夏晚星愣了一下。她想起两个月前单位组织体检,苏蔓特意跑来提醒她别熬夜,说体检前熬夜转氨酶会高。当时她还笑苏蔓婆婆妈妈,现在才知道,那不是关心,是恐惧——苏蔓怕她的体检报告被陈默看到,被标记为“必须清除”的目标。那个在噩梦里都不肯开口解释的女人,用她能想到的唯一方式,替夏晚星争取了两个月的时间。

“她不是全黑的。”夏晚星低声说,声音被雨声盖掉了一半,但陆峥还是听清了。他没有接话,只是把手边那杯已经凉掉的咖啡拿起来,喝了一口。凉咖啡的苦味在舌根上停留得格外久,久到让人有时间把所有的情绪都收进那个苦涩的余味里。

沉默持续了大约一分钟,被手机的震动打破。马旭东发来一段监控录像,拍摄地点是城东老居民区的一个巷口,时间标注是苏蔓死前一周的周四下午三点十分。画面里,苏蔓从一扇铁门里走出来,身后跟着一个戴鸭舌帽的男人。男人的帽檐压得很低,看不清脸,但身形走路的姿态被陆峥认出来了——那个微微右倾的步态,右腿比左腿稍短半厘米导致的极轻微的不对称,是他看过了无数遍的监控记录,烧成灰他都认识。

阿KEN。

苏蔓在画面里忽然停下脚步,转身朝阿KEN说了句什么,然后从包里掏出一个牛皮纸信封,塞进巷口那个老旧的邮筒里。塞完之后她站在邮筒前面愣了两秒,抬头看了看天,雨刚停,她脸上分不清是雨水还是别的什么。阿KEN拉了她一把,示意她快走,她顺从地低下头,快步消失在巷子的另一头。

陆峥把画面定格在苏蔓抬头看天的那一刻。她脸上是一种极其复杂的表情,不是恐惧,也不是悲伤,倒像是某种解脱前最后的犹豫。像是站在悬崖边上的人,知道身后就是追兵,身前就是深渊,跳不跳都一样,但跳下去之前还是忍不住回了一下头。

“邮筒。”夏晚星突然坐直了身体,“她往邮筒里塞了什么?”

“马旭东已经去查了。那个邮筒是老式的铸铁邮筒,还在用,每周一和周四上午十点开箱取件。苏蔓塞信的时间是周四下午,这封信会在下一个周一被邮递员取走。”陆峥看了看表,“现在已经过了周一开箱时间。但问题是——她寄给谁的?”

夏晚星的脑子里有什么东西正在快速拼合。
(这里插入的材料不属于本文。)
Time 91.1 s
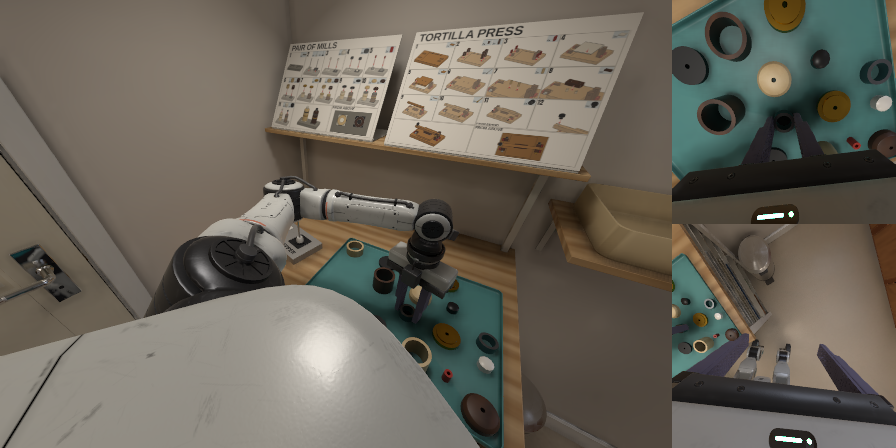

苏蔓知道自己必死无疑,在死之前做了一件事——她每隔几天从医院档案室里偷出夏晚星的体检报告,然后在传给陈默的数据里动了手脚,替她争取到了两个月的安全窗口。做完这些之后,她在陈默的指令下去城东见阿KEN,临走时往邮筒里塞了一封信。这封信她不是寄给陈默的——如果是给陈默的,根本不需要用邮筒,当面给就行。她是寄给另一个人的,一个阿KEN和陈默都不知道的人。

“她把线索留在了邮筒里。”夏晚星的声音因为激动而微微发颤,“她知道阿KEN会杀她,所以在死之前,把最关键的东西寄了出去。”

陆峥已经开始发动引擎,车子在雨幕中缓缓驶出巷口。雨刷在挡风玻璃上反复划动,将模糊的世界一次次重新擦亮,又一次次被新的雨水模糊。他单手打方向盘,另一只手拨通了马旭东的电话。